Oct. 28 (Bloomberg) -- The yuan advanced the most in two months this week on speculation policy makers will tolerate gains after Premier Wen Jiabao vowed to rein in inflation in Asia’s largest economy.
Curbing increases in food and housing prices remains the government’s top priority, Wen said on Oct. 22. The People’s Bank of China set its daily reference rate 0.29 percent higher at 6.3290 per dollar today, the biggest increase since November. Stock indexes rallied across Asia after Europe announced measures to contain the region’s debt crisis.
“The record fixing shows China’s determination to tackle inflation as a stronger currency can lower import costs,” said Kenix Lai, a Hong Kong-based foreign-exchange analyst at Bank of East Asia Ltd. “Market sentiment got a boost after Europe reached an accord.”

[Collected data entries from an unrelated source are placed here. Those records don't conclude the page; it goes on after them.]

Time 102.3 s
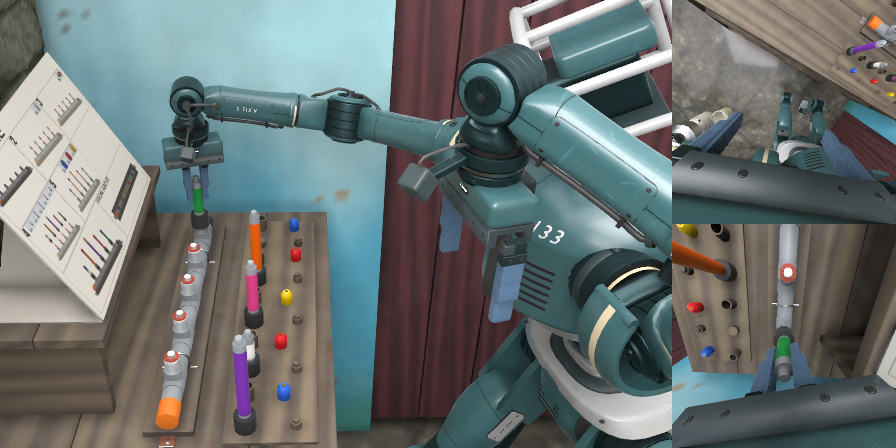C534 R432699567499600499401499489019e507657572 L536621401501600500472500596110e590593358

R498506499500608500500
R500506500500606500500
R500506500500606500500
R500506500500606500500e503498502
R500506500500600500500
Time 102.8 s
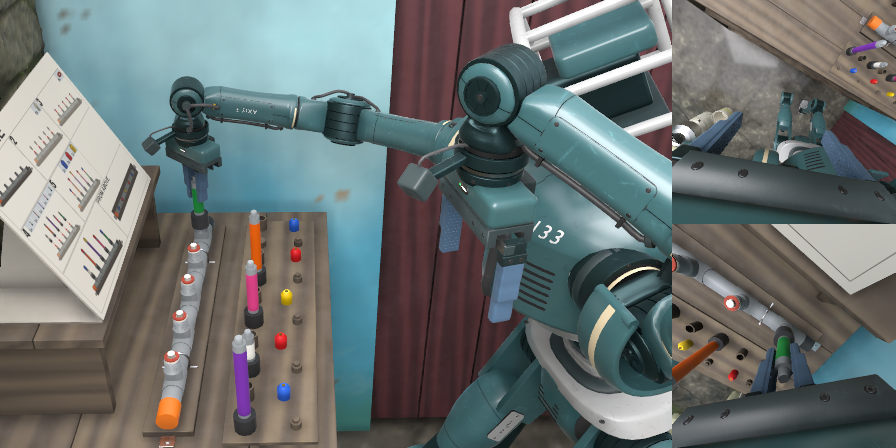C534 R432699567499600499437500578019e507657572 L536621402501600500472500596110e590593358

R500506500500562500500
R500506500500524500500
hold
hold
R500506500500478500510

The yuan gained 0.4 percent this week, the most since the five-day period ended Aug. 12, to close at 6.3586 per dollar in Shanghai, according to the China Foreign Exchange Trade System. It advanced 0.01 percent today.
In Hong Kong’s offshore market, the yuan advanced 0.3 percent today and 0.7 percent this week to 6.3799 per dollar. Its discount to the onshore rate narrowed to 0.3 percent from last week’s 0.6 percent. Twelve-month non-deliverable forwards increased 0.4 percent today to 6.3500, the strongest level since Oct. 11.

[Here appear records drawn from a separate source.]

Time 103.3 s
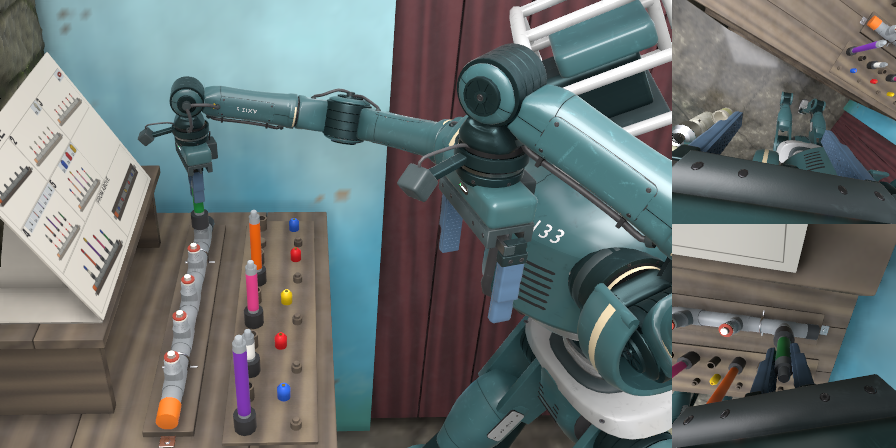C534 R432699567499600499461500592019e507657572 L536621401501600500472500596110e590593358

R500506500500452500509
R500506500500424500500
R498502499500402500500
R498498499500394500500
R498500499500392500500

Consumer prices rose 6.1 percent last month from a year earlier after having increased 6.2 percent in August, according to official data. The inflation rate has exceeded the government’s annual target of 4 percent every month this year.
French President Nicolas Sarkozy spoke yesterday with Chinese President Hu Jintao to seek support from the country with the world’s largest currency reserves to help contain the euro-region debt crisis. Hu hoped the measures will help to stabilize markets, state-owned China Central Television reported.